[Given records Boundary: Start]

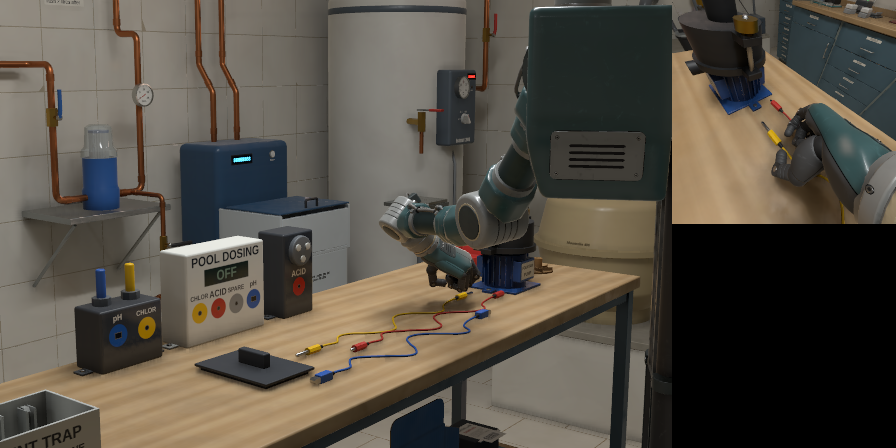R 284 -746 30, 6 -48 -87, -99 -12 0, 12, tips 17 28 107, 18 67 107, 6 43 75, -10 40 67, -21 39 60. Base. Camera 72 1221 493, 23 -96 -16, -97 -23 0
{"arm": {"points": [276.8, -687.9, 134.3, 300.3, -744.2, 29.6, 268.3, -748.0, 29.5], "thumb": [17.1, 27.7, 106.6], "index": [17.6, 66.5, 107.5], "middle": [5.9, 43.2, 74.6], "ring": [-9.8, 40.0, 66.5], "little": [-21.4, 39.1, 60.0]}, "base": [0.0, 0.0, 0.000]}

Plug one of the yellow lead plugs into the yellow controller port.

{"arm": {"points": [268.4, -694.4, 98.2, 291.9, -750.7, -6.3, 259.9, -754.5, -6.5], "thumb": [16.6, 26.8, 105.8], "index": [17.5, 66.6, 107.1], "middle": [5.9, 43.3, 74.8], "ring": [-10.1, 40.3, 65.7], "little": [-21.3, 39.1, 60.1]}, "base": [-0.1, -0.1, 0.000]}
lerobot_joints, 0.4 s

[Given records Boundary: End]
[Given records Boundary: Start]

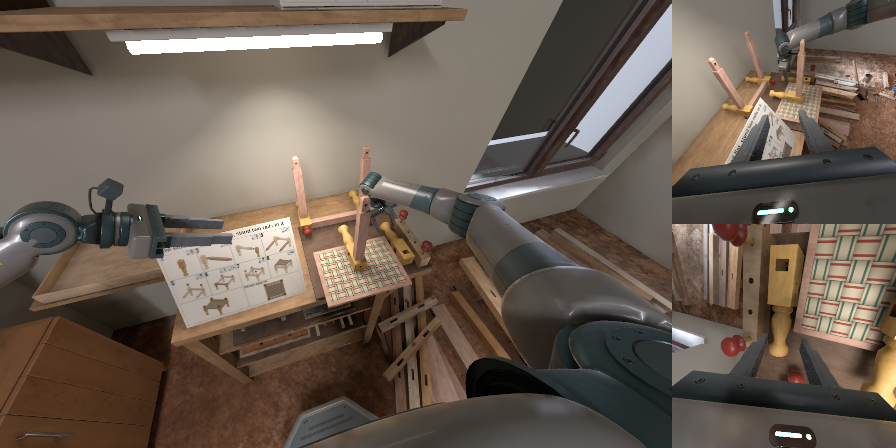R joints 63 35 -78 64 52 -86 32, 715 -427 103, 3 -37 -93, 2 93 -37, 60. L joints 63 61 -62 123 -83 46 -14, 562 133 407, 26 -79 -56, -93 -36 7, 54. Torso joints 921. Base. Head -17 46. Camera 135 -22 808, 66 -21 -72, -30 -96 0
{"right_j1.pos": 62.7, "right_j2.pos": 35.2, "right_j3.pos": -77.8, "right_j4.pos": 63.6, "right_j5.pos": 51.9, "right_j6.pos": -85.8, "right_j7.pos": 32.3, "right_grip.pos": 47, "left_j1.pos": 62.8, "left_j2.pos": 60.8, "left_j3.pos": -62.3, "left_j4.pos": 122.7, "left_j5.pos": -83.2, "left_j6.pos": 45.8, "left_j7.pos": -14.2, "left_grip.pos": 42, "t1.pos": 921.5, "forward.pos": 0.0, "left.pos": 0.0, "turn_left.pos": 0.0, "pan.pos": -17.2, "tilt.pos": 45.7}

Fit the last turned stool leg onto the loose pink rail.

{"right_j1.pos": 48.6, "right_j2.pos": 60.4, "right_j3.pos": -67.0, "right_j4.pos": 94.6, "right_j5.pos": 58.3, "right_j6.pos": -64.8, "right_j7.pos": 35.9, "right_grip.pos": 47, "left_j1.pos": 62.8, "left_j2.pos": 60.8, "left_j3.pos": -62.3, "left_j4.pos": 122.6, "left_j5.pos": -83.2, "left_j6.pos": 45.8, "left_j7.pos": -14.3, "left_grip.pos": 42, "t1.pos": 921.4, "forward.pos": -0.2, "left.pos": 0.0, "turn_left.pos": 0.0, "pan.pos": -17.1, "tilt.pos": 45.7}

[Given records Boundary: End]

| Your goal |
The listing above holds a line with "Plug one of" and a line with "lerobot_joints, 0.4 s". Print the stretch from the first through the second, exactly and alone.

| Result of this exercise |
Plug one of the yellow lead plugs into the yellow controller port.

{"arm": {"points": [268.4, -694.4, 98.2, 291.9, -750.7, -6.3, 259.9, -754.5, -6.5], "thumb": [16.6, 26.8, 105.8], "index": [17.5, 66.6, 107.1], "middle": [5.9, 43.3, 74.8], "ring": [-10.1, 40.3, 65.7], "little": [-21.3, 39.1, 60.1]}, "base": [-0.1, -0.1, 0.000]}
lerobot_joints, 0.4 s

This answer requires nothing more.